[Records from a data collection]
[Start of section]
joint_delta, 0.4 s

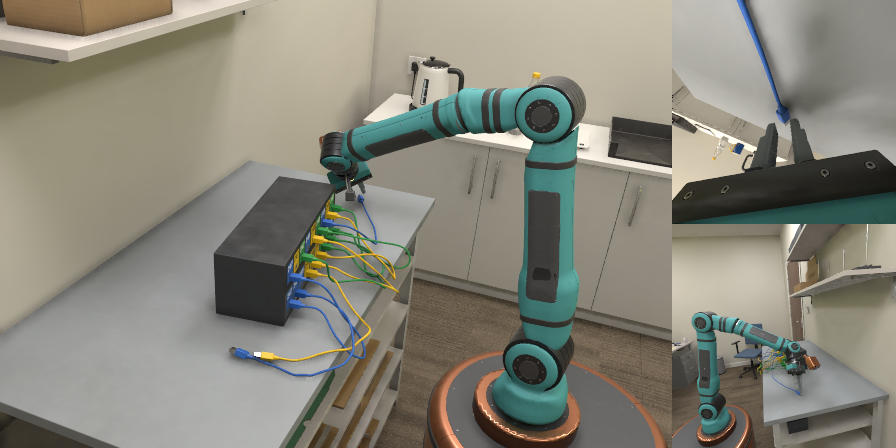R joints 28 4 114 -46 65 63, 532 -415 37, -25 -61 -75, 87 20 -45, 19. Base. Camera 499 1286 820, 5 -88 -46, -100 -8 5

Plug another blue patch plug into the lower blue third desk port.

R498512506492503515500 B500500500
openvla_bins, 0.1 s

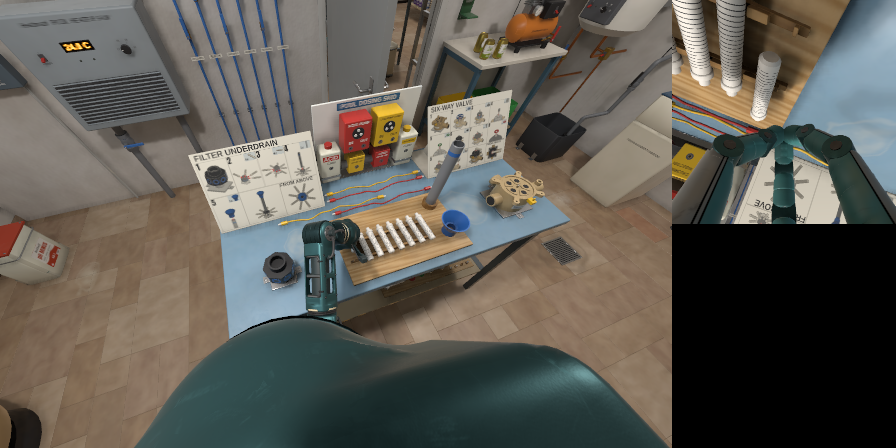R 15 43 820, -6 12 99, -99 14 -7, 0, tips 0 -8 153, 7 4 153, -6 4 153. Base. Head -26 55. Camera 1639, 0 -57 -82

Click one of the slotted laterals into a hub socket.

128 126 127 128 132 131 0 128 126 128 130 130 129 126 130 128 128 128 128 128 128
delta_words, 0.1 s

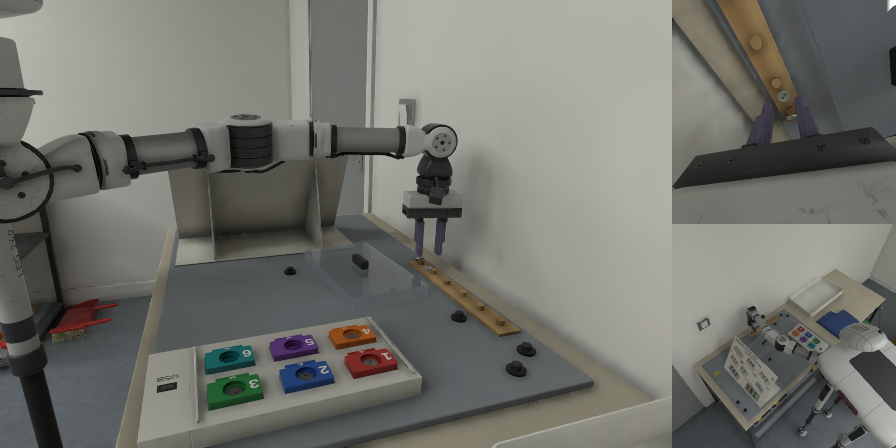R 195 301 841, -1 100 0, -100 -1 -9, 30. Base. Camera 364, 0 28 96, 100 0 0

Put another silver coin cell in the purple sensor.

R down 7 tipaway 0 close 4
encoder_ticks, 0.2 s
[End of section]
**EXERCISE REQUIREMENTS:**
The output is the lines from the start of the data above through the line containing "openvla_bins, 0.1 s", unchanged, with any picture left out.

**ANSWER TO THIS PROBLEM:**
joint_delta, 0.4 s

R joints 28 4 114 -46 65 63, 532 -415 37, -25 -61 -75, 87 20 -45, 19. Base. Camera 499 1286 820, 5 -88 -46, -100 -8 5

Plug another blue patch plug into the lower blue third desk port.

R498512506492503515500 B500500500
openvla_bins, 0.1 s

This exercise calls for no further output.